Product of zeroes = $\frac{Constant \: \: term }{Coefficient \: \: of \: \: x^{2}}$

$\therefore ab = b$

$a = 1$

then  $b = -2$

## A policeman and a thief are equidistant from the jewel box. Upon considering the jewel box as origin, the position of a policeman is (0,5). If the ordinate of the position of thief is zero, then what will be the position of the thief?

The position of thief = (5,0) or (-5,0)

## A point whose y- coordinate is zero and x-coordinate is 5 will lie on  a. y-axis        b.x-axis           c. origin       d. None f theses

(5,0) lies on x-axis

31

## Calculate the coordinates of the point at which the circle of centre (2,4) and radius 4 units cuts the y axis.

Centre of the circle =(2,4). radius =4

Equation of the circle =$(x-2)^2 +(y-4)^2 =4^2$

The coordiantes of the point where the circle cuts the y axis is zero.$(0-2)^2 +(y-4)^2 =16$

$4+(y-4)^2 =16,(y-4)^2 =12$

$y-4=\pm \sqrt{12}=\pm \sqrt{4\times 3}=\pm 2\sqrt{3}$

$y=4\pm 2\sqrt{3}=4+2\sqrt{3},4-2\sqrt{3}$

Coordinates of the point where the circle cuts the y axis =$(0,4+2\sqrt{3}),(0,4-2\sqrt{3})$

## In the figure, equation of the line joining the points A and B is x+2y=10. P and Q are points on this line. a. Find the coordinates of the points A and B. b. Find the coordinates of the points P that divides the line AB in the ratio 2:3. c. If AQ: BQ =2:3, find the coordinates of the point Q.

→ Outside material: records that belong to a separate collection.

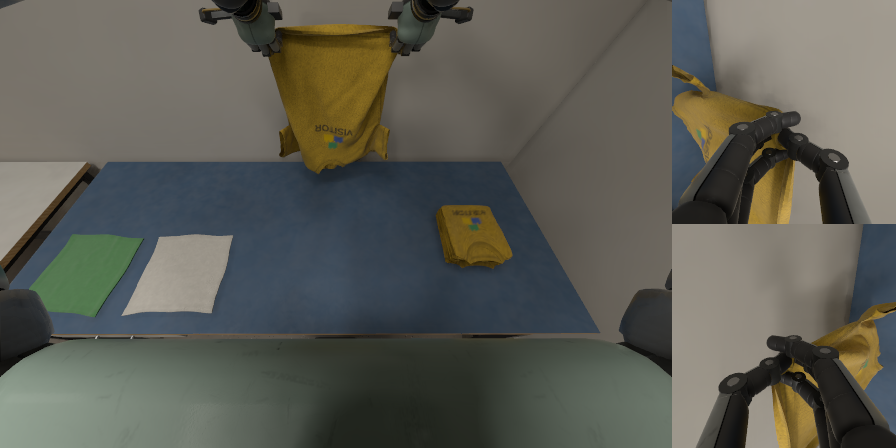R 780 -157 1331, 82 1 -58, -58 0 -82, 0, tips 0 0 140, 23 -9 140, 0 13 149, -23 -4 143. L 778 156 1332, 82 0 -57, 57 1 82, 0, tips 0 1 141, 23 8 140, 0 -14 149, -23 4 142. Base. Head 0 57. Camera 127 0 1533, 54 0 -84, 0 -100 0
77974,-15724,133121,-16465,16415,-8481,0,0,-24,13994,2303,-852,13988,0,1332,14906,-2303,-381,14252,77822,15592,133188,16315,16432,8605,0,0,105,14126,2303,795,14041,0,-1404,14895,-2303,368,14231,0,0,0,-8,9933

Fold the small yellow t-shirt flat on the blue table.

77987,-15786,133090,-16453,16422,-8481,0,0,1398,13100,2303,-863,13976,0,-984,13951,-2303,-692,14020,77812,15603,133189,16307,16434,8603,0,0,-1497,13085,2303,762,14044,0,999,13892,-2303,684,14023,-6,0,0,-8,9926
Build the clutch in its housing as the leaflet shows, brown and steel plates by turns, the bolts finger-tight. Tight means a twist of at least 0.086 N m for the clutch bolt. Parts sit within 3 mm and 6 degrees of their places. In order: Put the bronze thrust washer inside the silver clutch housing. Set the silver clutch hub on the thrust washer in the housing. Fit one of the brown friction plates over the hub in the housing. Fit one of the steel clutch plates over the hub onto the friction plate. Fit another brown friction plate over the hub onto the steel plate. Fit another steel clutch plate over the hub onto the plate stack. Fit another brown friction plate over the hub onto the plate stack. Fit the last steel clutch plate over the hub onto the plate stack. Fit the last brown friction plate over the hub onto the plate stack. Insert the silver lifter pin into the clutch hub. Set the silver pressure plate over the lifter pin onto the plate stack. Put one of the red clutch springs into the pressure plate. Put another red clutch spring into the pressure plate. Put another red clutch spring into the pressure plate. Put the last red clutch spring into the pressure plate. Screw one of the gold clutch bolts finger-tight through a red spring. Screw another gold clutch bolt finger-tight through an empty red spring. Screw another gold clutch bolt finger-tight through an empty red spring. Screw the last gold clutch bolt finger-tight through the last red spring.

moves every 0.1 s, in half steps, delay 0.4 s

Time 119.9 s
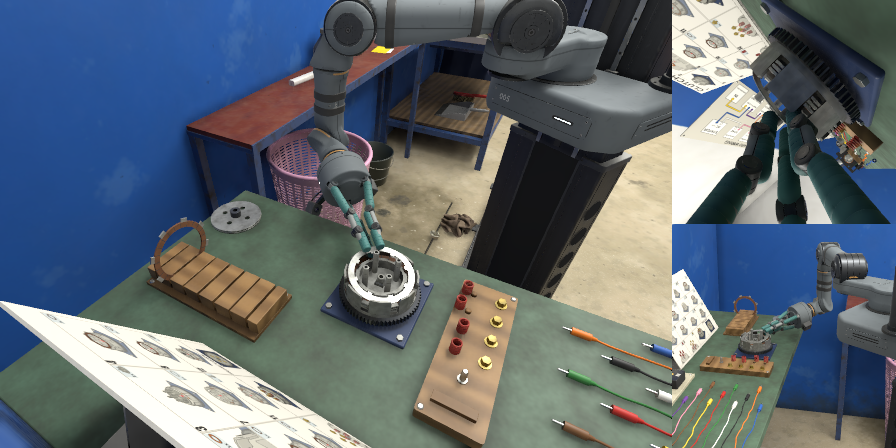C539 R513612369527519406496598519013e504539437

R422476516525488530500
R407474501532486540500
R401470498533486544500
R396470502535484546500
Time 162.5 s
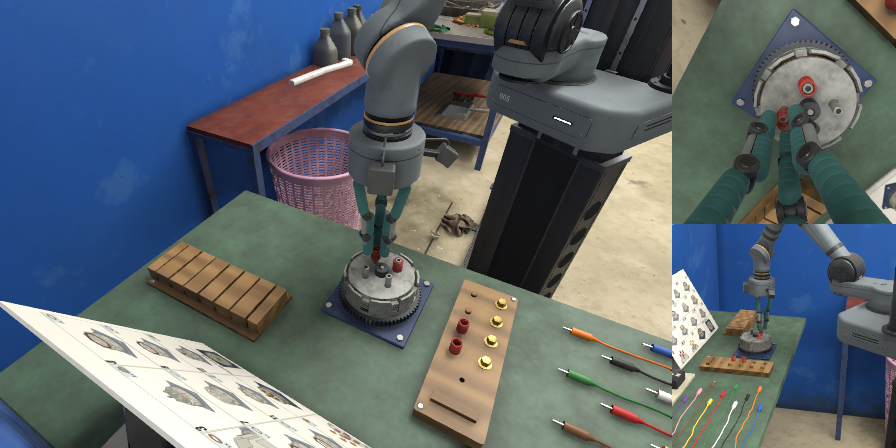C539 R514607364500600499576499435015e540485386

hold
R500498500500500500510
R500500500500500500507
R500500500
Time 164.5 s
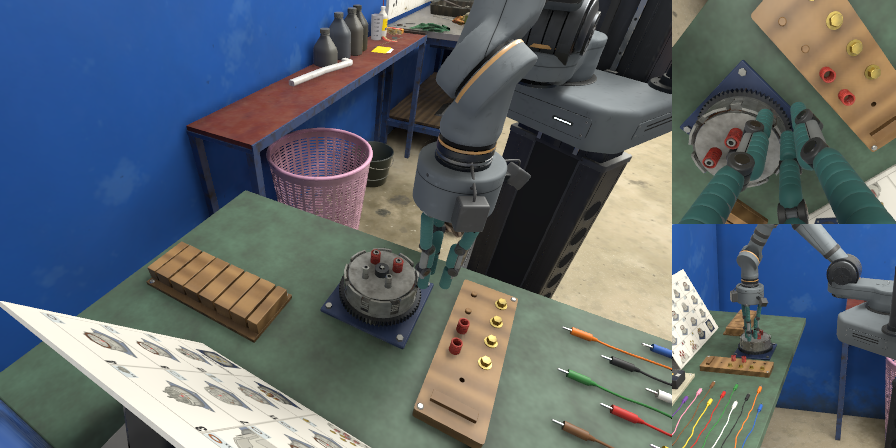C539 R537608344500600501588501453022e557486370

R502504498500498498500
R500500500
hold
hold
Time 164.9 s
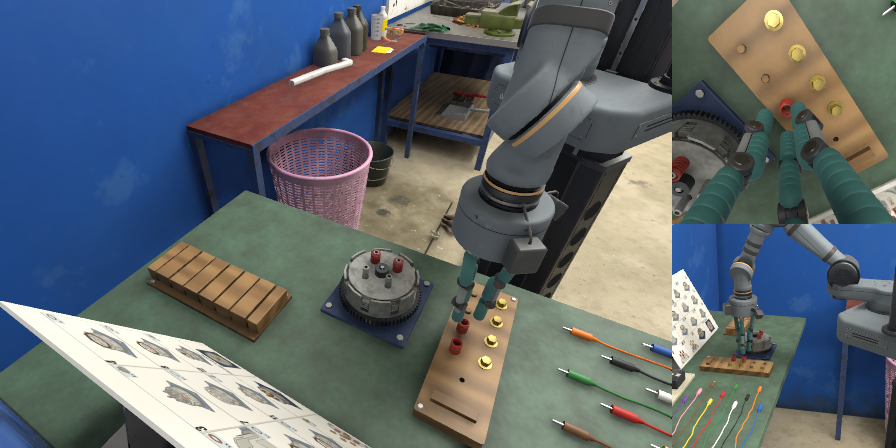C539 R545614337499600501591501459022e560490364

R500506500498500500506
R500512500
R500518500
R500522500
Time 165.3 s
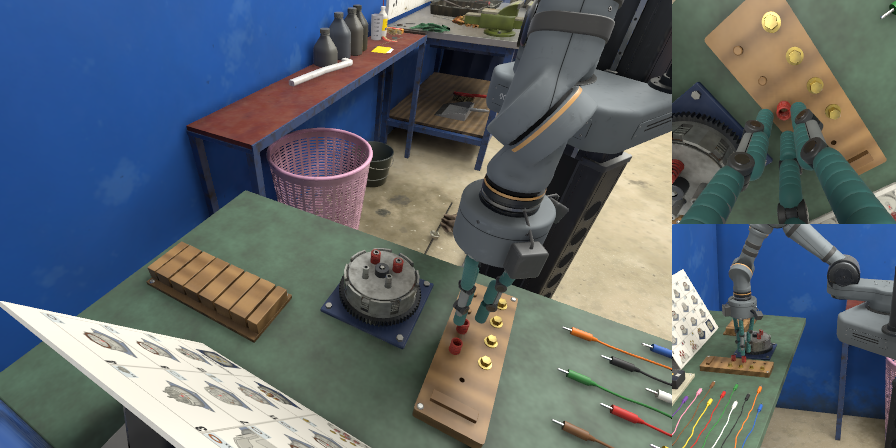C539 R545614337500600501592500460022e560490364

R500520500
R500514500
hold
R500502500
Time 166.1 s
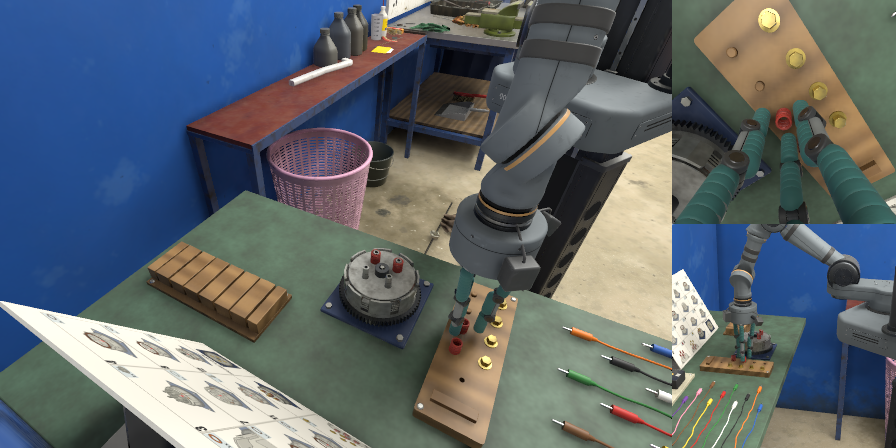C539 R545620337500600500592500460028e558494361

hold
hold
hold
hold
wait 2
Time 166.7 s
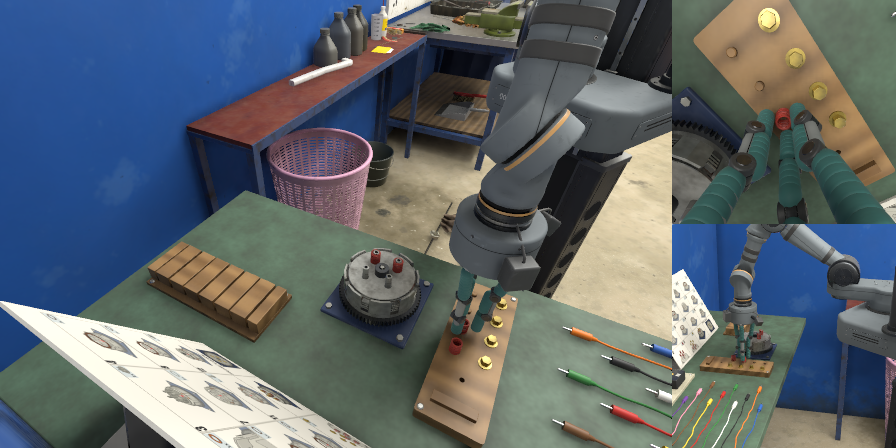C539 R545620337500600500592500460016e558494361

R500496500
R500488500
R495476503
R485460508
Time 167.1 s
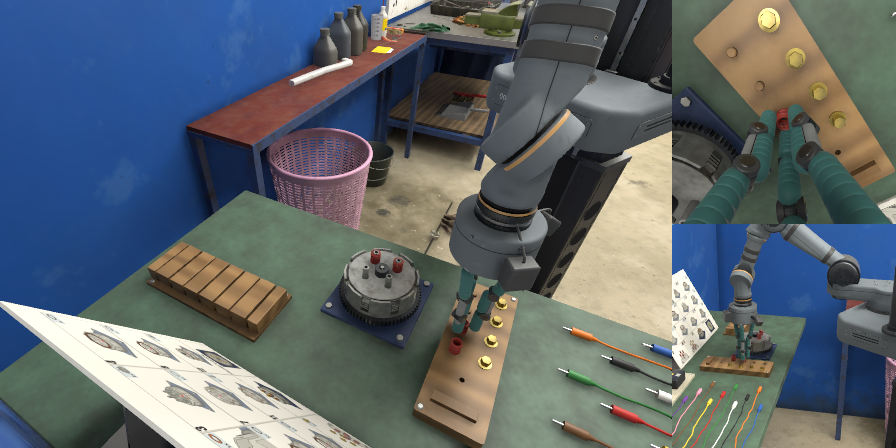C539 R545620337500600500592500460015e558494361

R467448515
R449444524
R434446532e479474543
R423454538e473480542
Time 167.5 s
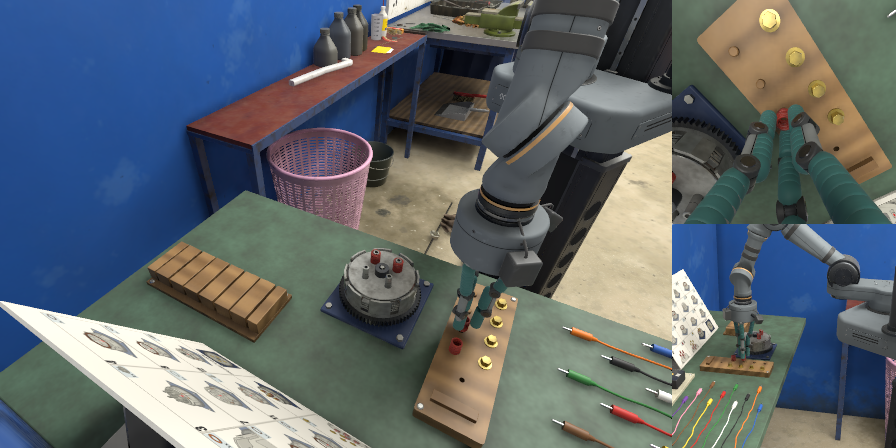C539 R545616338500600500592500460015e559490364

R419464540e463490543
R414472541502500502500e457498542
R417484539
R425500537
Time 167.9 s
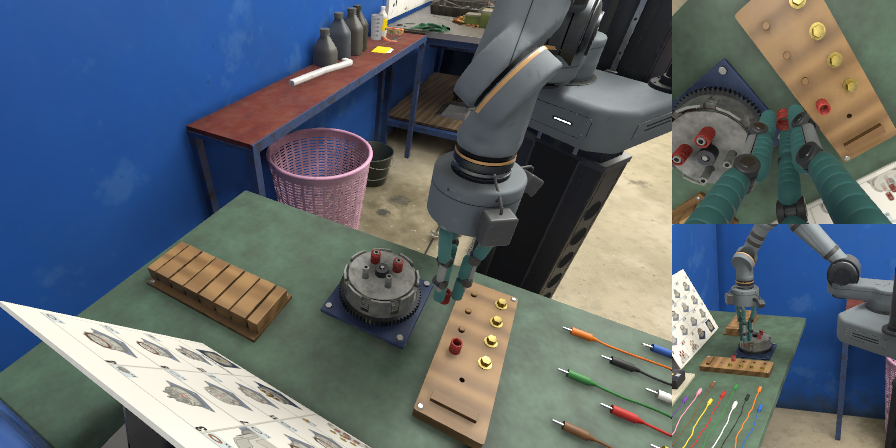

a. Equation of the line AB is x+2y=10

Since the y coordinates of the point A is zero, $x+2\times 0=10,x=10$

Coordinates of A = (10,0)

Since the x coordinates of the point B is sero, 0+2y=10,y=5

Coordinates of B =(0,5)

b. AP : PB =2:3

x coordinates of P =$x_{1}+\frac{p}{(p+q)}(x_{2}-x_{1})$

$=10+\frac{2}{5}(0-10)=10+\frac{2}{5}\times -10$

$=10+-6$

y coordinates of p =$y_{1}+\frac{p}{p+q}(y_{2}-y_{1})$

$=0+\frac{2}{5}(5-0)=0+2=2$

Coordinates of P=(6,2)

c. AQ: BQ=2:3

Then BA: AQ=1:2

if x is the x coordinates of Q.

$0+\frac{1}{3}(x-0)=10$

$\frac{1}{3}(x-0)=10$

$x-0=10\times 3=3 0,x=30$

If y is the y coordinates of Q.

$5+\frac{1}{3}(y-5)=0,5+\frac{(y-5)}{3}=0$

$3\times 5+\frac{3(y-5)}{3}=3\times 0$

15+y-5=0,y=5-15=-10

Coordinates of Q =(30,-10)

## Check whether x-3 is a factor of the polynomial $2x^3 -x^2 -3x+4$.

$p(x)=2x^3 -x^2 -3x+4$

$p(3)=2\times 3^3 -3^2 -3\times 3+4$

$=54-9-9+4=40$,

since p(3) is not equal to zero, x-3 is not a factor of p(x).